Diazald
- Names: Preferred IUPAC name N,4-Dimethyl-N-nitrosobenzene-1-sulfonamide

Identifiers
- CAS Number: 80-11-5;
- 3D model (JSmol): Interactive image;
- ChemSpider: 6376;
- ECHA InfoCard: 100.001.139
- EC Number: 201-252-6;
- MeSH: C418734
- PubChem CID: 6628;
- UNII: K3089966LA;
- CompTox Dashboard (EPA): DTXSID8058827 ;

Properties
- Chemical formula: C_{8}H_{10}N_{2}O_{3}S
- Molar mass: 214.24 g·mol^{−1}
- Appearance: Light yellow solid
- Melting point: 61–62 °C (142–144 °F; 334–335 K)
- Hazards: Occupational safety and health (OHS/OSH):
- Main hazards: Skin sensitiser, irritant, explosive
- NFPA 704 (fire diamond): 2 0 3
- Safety data sheet (SDS): External MSDS

= Diazald =

Diazald (N-methyl-N-nitroso-p-toluenesulfonamide) is used as a relatively safe and easily handled precursor to diazomethane, which is toxic and unstable.
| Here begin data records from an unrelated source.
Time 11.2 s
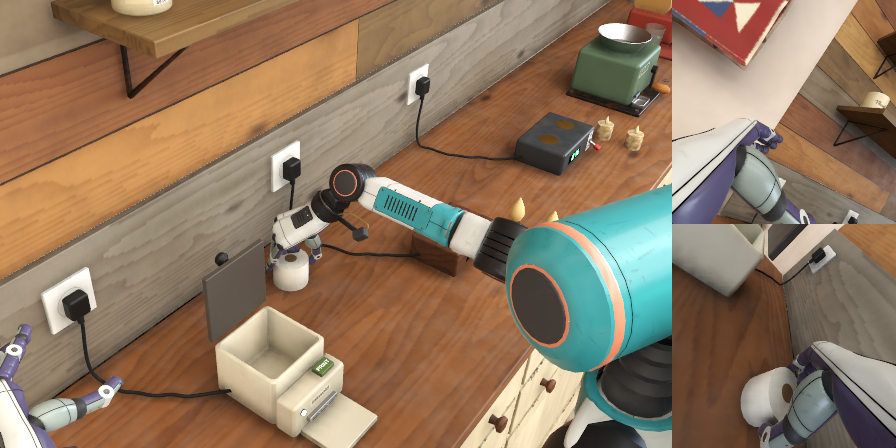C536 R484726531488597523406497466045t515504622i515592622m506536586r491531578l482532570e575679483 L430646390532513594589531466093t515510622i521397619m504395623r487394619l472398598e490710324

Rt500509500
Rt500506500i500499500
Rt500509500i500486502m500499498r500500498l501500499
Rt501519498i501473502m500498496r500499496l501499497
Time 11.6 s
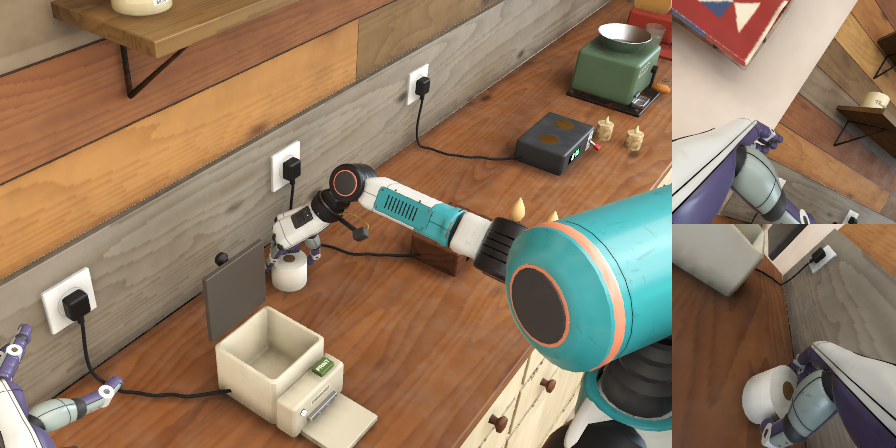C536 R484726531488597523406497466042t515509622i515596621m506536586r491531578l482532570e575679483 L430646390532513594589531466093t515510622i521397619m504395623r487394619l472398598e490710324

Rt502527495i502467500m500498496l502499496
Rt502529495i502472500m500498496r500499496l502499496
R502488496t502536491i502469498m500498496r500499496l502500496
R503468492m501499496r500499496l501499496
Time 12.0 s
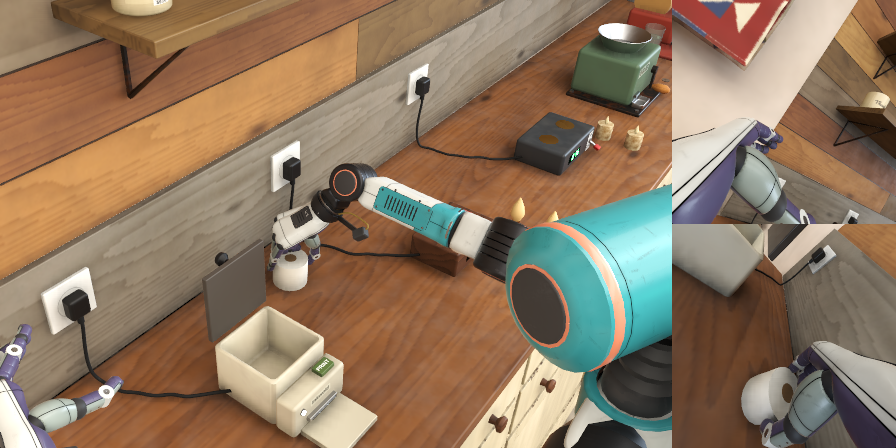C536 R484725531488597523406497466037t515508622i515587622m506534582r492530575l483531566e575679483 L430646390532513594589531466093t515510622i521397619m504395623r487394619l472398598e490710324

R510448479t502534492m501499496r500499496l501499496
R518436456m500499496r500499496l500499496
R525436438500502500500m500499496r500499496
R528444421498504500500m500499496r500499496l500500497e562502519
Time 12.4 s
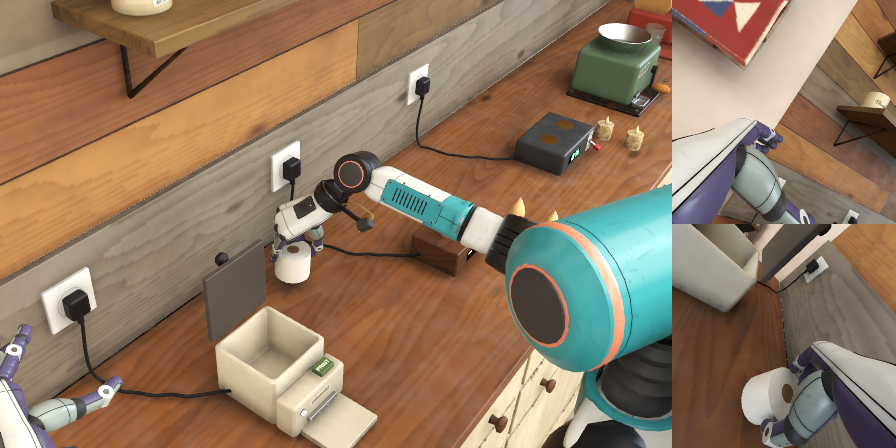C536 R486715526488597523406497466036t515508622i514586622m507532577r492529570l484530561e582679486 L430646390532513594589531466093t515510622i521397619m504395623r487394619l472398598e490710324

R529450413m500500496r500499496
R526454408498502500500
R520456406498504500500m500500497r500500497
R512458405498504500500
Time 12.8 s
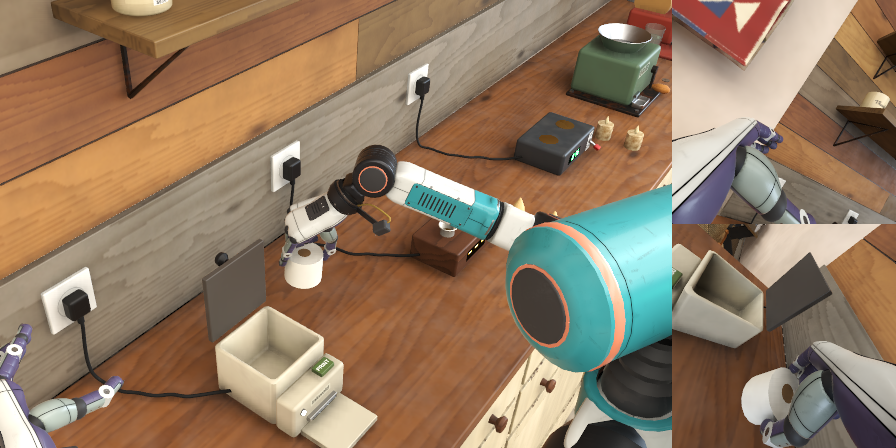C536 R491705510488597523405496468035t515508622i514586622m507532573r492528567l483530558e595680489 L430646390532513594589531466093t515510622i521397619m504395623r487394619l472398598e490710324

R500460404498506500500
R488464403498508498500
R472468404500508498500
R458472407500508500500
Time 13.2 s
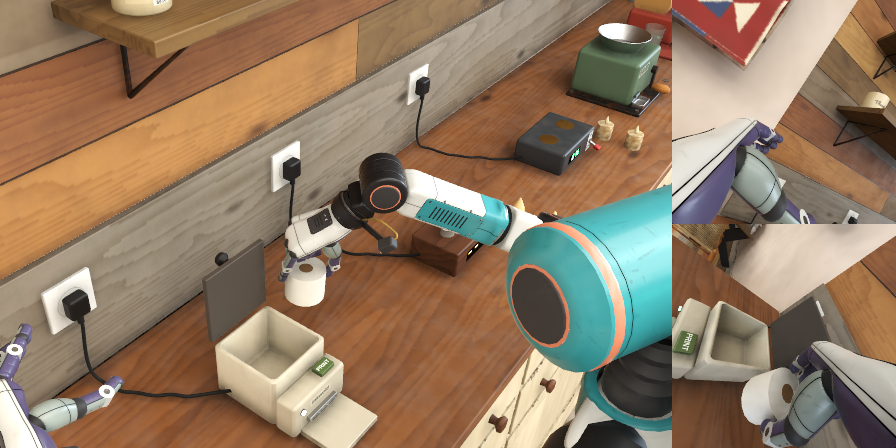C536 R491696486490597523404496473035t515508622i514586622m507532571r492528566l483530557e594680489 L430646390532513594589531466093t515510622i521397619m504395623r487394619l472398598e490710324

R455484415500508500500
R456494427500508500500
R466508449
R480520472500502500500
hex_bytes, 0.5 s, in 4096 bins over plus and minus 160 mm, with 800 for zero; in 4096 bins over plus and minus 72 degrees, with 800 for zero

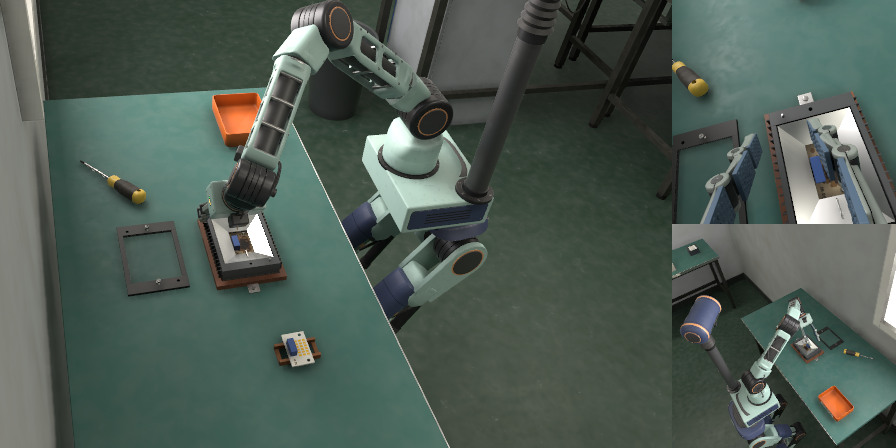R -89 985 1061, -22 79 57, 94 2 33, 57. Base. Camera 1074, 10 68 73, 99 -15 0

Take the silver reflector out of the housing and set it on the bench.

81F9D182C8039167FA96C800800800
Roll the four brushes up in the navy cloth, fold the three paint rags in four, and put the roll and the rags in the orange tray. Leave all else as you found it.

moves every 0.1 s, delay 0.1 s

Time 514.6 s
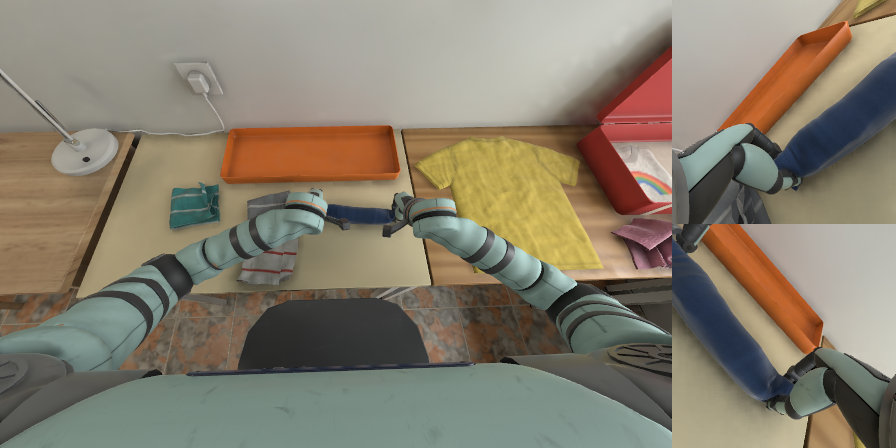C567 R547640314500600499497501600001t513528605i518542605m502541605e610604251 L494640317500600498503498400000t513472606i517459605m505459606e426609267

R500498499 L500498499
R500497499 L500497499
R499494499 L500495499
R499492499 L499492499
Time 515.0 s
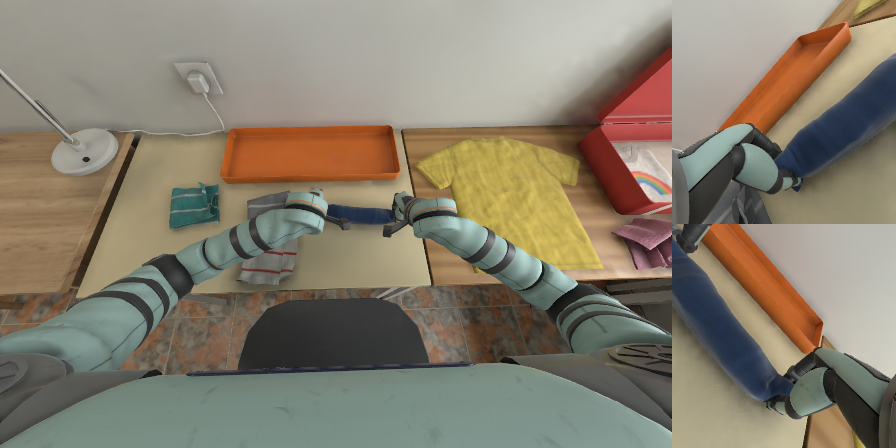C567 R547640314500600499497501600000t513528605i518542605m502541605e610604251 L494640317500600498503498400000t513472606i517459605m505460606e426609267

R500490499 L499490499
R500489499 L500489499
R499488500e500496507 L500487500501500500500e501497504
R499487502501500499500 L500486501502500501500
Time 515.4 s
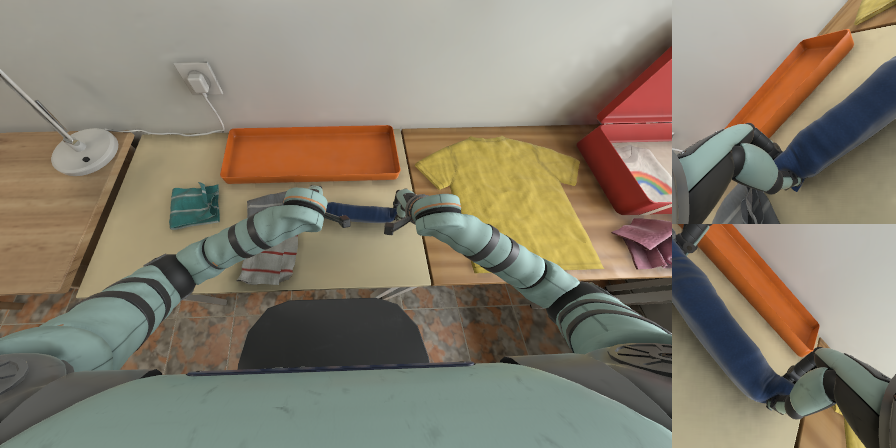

Since its introduction in 1954, Diazald has become the favored commercially available precursor for the synthesis of diazomethane, compared to reagents like N-methyl-N-nitrosourea and N-methyl-N'-nitro-N-nitrosoguanidine, which are less thermally stable and more toxic and mutagenic, respectively.

Upon the addition of a base such as sodium hydroxide or potassium hydroxide and mild heating (65–70 °C) in a mixture of water, diethyl ether, and a high boiling polar cosolvent (e.g., diethylene glycol monomethyl ether), the N-nitrososulfonamide undergoes successive elimination reactions to produce diazomethane (which is codistilled as an ethereal solution) as well as a p-toluenesulfonate salt as a byproduct, according to the following mechanism: (Note: Black (1983) and Brückner (2010) instead suggest a mechanism involving a 1,3-shift to form a toluenesulfonyl diazoate, followed by 1,3-elimination.)
Like other nitroso compounds, it is thermally sensitive, as a result of its weak N–NO bond whose bond dissociation energy was measured to be 33.4 kcal/mol.